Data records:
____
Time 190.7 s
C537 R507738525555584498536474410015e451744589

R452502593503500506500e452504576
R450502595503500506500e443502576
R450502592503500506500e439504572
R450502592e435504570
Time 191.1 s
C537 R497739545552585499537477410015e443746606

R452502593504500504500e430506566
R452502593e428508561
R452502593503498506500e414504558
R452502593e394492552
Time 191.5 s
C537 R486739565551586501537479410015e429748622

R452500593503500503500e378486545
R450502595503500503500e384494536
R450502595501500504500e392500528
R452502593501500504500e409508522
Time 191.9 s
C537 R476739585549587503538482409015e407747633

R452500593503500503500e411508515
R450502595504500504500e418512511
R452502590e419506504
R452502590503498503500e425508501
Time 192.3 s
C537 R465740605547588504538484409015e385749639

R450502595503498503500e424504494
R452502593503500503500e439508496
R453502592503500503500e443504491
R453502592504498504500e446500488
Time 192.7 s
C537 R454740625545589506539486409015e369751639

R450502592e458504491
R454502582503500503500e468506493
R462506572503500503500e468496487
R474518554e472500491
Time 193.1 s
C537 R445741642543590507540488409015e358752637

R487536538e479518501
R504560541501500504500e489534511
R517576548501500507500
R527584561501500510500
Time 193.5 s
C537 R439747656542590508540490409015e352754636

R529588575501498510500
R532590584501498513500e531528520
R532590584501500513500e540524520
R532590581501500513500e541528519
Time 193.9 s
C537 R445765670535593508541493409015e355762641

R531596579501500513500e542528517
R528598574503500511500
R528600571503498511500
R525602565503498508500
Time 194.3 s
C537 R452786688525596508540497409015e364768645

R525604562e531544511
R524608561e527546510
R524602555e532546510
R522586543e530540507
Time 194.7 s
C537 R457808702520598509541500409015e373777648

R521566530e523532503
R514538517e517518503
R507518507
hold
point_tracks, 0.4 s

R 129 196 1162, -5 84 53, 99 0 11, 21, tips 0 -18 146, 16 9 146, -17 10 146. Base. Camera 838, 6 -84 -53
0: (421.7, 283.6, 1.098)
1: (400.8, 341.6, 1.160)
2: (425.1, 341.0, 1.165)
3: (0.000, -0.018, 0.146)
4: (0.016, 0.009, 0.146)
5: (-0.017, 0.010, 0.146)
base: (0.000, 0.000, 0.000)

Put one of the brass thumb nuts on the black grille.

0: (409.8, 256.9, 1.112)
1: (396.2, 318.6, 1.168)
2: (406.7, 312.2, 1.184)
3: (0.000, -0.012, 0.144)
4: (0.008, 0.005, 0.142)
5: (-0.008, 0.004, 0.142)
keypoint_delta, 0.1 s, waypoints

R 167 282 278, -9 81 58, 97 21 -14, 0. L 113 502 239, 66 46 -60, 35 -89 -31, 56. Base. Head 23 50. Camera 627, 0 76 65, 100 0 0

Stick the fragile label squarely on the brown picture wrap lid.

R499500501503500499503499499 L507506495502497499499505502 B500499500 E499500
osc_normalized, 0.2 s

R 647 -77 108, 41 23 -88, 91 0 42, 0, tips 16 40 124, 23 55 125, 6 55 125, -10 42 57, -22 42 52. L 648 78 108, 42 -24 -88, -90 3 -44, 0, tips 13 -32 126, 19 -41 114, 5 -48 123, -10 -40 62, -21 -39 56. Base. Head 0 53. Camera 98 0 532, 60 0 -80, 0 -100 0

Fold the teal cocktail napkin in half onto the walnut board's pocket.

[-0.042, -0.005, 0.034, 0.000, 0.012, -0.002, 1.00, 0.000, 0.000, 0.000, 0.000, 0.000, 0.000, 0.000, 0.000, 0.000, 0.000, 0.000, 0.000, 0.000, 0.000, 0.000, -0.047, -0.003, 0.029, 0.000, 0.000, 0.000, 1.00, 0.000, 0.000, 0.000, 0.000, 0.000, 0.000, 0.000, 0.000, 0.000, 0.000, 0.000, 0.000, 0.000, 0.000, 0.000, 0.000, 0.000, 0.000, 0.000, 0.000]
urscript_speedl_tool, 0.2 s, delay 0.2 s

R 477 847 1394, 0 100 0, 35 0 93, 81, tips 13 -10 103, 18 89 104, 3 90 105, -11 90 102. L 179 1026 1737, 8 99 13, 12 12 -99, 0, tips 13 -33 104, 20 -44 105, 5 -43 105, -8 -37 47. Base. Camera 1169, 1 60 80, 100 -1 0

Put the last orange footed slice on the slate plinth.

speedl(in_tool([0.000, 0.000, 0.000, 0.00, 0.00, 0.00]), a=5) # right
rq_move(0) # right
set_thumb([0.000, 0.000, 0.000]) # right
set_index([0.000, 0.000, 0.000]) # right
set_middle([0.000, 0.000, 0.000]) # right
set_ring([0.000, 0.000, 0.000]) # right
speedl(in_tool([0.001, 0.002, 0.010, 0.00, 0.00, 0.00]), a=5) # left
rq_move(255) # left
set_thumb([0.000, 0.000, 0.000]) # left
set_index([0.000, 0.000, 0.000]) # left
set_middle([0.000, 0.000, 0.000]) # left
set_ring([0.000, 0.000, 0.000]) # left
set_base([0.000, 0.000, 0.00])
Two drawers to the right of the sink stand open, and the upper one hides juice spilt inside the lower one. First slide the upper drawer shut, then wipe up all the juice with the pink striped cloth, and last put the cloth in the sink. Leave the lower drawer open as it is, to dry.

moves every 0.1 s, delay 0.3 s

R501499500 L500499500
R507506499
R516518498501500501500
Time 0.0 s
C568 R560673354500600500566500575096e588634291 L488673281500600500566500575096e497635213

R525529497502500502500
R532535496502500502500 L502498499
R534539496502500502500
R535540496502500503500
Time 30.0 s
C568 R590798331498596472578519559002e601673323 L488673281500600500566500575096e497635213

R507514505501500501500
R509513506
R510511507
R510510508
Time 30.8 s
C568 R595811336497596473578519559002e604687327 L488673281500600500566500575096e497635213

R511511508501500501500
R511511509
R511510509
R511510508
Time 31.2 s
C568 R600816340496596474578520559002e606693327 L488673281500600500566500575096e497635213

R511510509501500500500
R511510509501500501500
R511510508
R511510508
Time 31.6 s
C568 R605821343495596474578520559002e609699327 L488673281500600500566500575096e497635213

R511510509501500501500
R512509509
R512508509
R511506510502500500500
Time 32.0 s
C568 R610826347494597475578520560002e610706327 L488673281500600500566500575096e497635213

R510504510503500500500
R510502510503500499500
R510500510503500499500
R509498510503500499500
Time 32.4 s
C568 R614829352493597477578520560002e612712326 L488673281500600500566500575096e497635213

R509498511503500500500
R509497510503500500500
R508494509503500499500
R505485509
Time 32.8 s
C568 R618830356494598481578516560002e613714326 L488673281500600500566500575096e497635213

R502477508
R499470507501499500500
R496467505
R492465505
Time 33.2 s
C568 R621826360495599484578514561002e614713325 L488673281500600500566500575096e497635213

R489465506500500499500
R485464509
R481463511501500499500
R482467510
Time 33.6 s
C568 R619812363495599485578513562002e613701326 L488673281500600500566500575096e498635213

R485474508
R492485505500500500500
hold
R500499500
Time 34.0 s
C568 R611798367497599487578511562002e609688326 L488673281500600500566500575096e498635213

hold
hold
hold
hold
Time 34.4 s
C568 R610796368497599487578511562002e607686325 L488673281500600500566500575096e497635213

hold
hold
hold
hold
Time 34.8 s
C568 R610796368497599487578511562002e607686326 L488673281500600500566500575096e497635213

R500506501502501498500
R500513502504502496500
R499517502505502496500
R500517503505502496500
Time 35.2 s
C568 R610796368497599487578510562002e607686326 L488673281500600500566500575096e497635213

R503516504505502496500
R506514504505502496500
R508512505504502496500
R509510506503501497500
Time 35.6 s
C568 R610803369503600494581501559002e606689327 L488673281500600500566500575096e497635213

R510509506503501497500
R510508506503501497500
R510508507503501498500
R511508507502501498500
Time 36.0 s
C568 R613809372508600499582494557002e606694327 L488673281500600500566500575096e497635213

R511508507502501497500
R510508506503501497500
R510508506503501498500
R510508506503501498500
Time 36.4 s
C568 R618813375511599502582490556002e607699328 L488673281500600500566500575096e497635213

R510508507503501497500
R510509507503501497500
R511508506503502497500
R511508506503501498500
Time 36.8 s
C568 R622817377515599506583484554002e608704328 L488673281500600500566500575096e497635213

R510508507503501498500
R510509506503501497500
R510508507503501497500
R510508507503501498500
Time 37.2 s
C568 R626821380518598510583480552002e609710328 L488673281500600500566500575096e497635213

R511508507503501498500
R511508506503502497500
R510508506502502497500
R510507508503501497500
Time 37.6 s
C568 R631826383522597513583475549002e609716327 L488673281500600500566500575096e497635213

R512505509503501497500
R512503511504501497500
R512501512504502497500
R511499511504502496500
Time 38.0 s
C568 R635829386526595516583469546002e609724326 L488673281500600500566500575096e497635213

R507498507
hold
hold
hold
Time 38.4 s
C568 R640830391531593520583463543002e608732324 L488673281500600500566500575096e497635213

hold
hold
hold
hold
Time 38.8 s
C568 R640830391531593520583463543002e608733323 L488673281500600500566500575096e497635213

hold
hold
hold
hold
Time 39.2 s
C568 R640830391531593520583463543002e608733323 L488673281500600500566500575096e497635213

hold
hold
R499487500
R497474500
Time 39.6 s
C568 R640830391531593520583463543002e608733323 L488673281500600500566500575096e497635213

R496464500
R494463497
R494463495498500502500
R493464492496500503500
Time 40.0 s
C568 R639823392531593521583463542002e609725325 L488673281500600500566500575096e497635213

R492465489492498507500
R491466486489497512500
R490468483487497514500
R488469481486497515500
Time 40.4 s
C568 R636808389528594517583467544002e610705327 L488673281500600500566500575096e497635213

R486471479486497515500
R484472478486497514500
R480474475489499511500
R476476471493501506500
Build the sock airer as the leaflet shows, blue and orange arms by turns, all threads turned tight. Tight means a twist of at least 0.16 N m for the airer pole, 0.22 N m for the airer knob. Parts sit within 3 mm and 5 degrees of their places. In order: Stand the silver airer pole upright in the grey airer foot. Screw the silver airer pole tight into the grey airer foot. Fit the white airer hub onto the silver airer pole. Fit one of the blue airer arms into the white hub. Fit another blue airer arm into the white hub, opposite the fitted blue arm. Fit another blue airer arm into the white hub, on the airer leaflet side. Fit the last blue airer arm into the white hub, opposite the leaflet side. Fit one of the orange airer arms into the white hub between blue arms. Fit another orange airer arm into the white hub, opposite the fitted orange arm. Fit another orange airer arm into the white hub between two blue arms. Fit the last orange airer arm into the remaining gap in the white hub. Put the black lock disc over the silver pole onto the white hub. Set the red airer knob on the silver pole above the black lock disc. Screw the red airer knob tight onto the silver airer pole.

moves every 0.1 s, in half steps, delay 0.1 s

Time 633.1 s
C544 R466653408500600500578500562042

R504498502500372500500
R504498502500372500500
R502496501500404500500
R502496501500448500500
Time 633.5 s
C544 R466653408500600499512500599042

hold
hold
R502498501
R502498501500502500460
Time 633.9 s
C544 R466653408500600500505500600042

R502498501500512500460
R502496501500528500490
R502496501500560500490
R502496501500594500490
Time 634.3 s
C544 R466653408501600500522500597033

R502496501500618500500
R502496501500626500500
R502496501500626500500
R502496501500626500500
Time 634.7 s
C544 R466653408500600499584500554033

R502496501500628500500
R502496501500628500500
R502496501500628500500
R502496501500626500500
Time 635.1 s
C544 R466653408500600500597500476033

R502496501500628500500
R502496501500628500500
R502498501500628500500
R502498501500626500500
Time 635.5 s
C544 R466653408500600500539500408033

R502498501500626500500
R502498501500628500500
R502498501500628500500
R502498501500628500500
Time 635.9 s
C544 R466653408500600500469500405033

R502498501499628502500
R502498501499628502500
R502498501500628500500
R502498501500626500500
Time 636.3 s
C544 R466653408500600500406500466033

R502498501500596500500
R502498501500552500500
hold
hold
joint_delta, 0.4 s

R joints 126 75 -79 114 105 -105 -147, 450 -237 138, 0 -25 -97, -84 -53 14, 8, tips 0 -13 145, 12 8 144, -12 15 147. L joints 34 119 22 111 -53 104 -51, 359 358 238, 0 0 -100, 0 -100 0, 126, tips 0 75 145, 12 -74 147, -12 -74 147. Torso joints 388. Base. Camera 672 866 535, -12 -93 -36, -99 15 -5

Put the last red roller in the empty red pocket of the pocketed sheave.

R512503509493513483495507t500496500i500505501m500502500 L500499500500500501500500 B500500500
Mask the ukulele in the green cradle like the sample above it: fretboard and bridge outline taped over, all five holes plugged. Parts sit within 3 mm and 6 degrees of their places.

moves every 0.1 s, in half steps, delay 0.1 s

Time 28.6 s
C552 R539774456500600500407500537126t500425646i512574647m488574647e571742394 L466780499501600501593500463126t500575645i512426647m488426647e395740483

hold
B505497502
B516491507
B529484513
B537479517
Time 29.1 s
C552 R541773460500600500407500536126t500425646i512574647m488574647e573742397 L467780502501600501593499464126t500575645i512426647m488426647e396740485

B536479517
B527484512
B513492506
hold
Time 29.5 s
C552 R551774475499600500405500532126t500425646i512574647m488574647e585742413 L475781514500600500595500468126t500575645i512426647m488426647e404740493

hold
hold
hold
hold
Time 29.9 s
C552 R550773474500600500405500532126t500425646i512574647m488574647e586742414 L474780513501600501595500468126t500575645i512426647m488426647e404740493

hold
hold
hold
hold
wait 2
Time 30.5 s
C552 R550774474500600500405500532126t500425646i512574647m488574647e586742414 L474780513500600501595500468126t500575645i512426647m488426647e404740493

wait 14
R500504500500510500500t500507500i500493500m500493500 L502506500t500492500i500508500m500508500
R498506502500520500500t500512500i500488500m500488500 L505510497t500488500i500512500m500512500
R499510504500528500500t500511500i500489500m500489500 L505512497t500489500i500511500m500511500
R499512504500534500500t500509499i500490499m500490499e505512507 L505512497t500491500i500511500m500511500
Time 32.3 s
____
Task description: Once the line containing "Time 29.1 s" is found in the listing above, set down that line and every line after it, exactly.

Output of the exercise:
Time 29.1 s
C552 R541773460500600500407500536126t500425646i512574647m488574647e573742397 L467780502501600501593499464126t500575645i512426647m488426647e396740485

B536479517
B527484512
B513492506
hold
Time 29.5 s
C552 R551774475499600500405500532126t500425646i512574647m488574647e585742413 L475781514500600500595500468126t500575645i512426647m488426647e404740493

hold
hold
hold
hold
Time 29.9 s
C552 R550773474500600500405500532126t500425646i512574647m488574647e586742414 L474780513501600501595500468126t500575645i512426647m488426647e404740493

hold
hold
hold
hold
wait 2
Time 30.5 s
C552 R550774474500600500405500532126t500425646i512574647m488574647e586742414 L474780513500600501595500468126t500575645i512426647m488426647e404740493

wait 14
R500504500500510500500t500507500i500493500m500493500 L502506500t500492500i500508500m500508500
R498506502500520500500t500512500i500488500m500488500 L505510497t500488500i500512500m500512500
R499510504500528500500t500511500i500489500m500489500 L505512497t500489500i500511500m500511500
R499512504500534500500t500509499i500490499m500490499e505512507 L505512497t500491500i500511500m500511500
Time 32.3 s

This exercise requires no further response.